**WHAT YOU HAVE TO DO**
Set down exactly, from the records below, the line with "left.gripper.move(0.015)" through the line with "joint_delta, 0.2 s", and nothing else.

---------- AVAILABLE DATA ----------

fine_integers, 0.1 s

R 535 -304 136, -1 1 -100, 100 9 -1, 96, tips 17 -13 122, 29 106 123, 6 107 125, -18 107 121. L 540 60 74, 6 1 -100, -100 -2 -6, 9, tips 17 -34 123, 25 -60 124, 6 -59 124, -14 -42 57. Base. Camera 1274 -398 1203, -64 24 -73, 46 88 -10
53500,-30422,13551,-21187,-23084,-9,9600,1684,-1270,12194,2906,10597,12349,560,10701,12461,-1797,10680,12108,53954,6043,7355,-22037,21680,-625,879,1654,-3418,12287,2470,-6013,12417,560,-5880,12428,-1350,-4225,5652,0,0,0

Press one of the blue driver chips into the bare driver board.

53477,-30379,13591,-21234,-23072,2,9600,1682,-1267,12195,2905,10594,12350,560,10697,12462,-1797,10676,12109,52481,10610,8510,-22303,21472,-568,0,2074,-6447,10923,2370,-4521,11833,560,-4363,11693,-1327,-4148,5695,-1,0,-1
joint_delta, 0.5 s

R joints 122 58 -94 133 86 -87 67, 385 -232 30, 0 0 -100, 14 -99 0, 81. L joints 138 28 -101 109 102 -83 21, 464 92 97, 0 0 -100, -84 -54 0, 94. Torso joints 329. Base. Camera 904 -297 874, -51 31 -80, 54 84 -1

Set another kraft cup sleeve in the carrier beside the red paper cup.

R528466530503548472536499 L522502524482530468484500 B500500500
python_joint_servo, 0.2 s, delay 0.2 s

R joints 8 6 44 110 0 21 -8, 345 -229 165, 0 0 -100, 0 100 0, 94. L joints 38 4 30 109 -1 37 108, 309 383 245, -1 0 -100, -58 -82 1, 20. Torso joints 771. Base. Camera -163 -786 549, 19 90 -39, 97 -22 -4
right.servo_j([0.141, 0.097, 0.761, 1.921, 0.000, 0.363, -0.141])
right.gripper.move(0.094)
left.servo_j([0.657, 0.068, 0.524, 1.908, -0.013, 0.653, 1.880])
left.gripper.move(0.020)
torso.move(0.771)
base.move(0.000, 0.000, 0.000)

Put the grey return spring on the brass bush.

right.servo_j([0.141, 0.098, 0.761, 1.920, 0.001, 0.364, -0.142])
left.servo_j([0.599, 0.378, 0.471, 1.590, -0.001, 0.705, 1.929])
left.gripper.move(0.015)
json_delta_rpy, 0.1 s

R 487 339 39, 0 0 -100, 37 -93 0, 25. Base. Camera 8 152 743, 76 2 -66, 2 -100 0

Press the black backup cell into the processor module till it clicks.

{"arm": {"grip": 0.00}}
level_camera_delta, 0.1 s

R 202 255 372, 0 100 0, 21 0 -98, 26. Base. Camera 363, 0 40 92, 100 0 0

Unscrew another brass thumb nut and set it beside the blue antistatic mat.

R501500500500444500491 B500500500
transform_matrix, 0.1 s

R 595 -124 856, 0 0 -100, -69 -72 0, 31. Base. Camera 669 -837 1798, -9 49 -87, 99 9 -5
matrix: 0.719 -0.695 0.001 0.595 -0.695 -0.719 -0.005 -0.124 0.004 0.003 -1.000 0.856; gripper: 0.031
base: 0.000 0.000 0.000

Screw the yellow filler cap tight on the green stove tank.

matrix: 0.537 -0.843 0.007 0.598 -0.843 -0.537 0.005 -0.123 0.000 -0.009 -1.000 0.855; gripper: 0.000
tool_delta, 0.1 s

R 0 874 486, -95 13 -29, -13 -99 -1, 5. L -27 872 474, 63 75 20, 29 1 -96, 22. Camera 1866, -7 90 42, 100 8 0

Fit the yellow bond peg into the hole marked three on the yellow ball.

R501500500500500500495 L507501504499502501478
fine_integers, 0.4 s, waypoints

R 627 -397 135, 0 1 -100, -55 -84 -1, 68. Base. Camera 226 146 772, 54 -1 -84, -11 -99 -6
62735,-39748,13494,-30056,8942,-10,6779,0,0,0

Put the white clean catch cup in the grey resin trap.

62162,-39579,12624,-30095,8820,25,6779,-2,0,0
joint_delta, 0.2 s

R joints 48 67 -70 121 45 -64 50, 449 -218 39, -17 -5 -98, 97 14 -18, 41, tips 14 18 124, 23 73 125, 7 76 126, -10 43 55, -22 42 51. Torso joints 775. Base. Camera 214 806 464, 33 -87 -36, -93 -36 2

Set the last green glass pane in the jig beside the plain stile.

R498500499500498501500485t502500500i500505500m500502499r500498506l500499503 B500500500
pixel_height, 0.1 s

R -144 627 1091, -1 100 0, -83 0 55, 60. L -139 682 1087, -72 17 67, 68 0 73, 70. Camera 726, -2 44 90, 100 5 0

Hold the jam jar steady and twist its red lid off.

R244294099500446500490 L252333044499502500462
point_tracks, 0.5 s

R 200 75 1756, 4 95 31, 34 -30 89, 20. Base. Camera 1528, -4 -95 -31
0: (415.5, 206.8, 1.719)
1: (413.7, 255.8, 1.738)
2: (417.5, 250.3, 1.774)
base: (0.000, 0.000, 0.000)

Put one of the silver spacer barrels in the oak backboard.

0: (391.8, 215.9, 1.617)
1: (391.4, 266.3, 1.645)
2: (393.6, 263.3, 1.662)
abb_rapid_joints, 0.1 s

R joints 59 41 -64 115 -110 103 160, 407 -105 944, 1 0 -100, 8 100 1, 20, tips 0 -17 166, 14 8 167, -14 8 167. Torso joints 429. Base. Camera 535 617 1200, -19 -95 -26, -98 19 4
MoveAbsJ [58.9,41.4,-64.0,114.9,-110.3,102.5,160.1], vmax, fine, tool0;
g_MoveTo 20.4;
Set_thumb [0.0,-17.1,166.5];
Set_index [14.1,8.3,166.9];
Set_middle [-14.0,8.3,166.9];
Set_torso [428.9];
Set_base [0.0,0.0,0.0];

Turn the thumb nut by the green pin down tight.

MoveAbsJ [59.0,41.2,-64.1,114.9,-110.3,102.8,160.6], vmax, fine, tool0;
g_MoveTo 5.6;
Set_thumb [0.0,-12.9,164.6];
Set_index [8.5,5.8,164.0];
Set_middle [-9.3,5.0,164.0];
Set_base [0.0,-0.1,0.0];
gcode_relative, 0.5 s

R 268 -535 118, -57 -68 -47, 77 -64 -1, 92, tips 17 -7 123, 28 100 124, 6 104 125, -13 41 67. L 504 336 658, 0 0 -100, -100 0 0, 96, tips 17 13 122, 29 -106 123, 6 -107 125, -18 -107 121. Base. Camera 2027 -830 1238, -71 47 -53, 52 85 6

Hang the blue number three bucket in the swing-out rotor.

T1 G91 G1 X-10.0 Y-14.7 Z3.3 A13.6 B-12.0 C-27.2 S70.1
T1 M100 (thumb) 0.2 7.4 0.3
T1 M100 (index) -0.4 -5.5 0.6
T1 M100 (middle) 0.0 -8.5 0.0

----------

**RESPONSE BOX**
left.gripper.move(0.015)
json_delta_rpy, 0.1 s

R 487 339 39, 0 0 -100, 37 -93 0, 25. Base. Camera 8 152 743, 76 2 -66, 2 -100 0

Press the black backup cell into the processor module till it clicks.

{"arm": {"grip": 0.00}}
level_camera_delta, 0.1 s

R 202 255 372, 0 100 0, 21 0 -98, 26. Base. Camera 363, 0 40 92, 100 0 0

Unscrew another brass thumb nut and set it beside the blue antistatic mat.

R501500500500444500491 B500500500
transform_matrix, 0.1 s

R 595 -124 856, 0 0 -100, -69 -72 0, 31. Base. Camera 669 -837 1798, -9 49 -87, 99 9 -5
matrix: 0.719 -0.695 0.001 0.595 -0.695 -0.719 -0.005 -0.124 0.004 0.003 -1.000 0.856; gripper: 0.031
base: 0.000 0.000 0.000

Screw the yellow filler cap tight on the green stove tank.

matrix: 0.537 -0.843 0.007 0.598 -0.843 -0.537 0.005 -0.123 0.000 -0.009 -1.000 0.855; gripper: 0.000
tool_delta, 0.1 s

R 0 874 486, -95 13 -29, -13 -99 -1, 5. L -27 872 474, 63 75 20, 29 1 -96, 22. Camera 1866, -7 90 42, 100 8 0

Fit the yellow bond peg into the hole marked three on the yellow ball.

R501500500500500500495 L507501504499502501478
fine_integers, 0.4 s, waypoints

R 627 -397 135, 0 1 -100, -55 -84 -1, 68. Base. Camera 226 146 772, 54 -1 -84, -11 -99 -6
62735,-39748,13494,-30056,8942,-10,6779,0,0,0

Put the white clean catch cup in the grey resin trap.

62162,-39579,12624,-30095,8820,25,6779,-2,0,0
joint_delta, 0.2 s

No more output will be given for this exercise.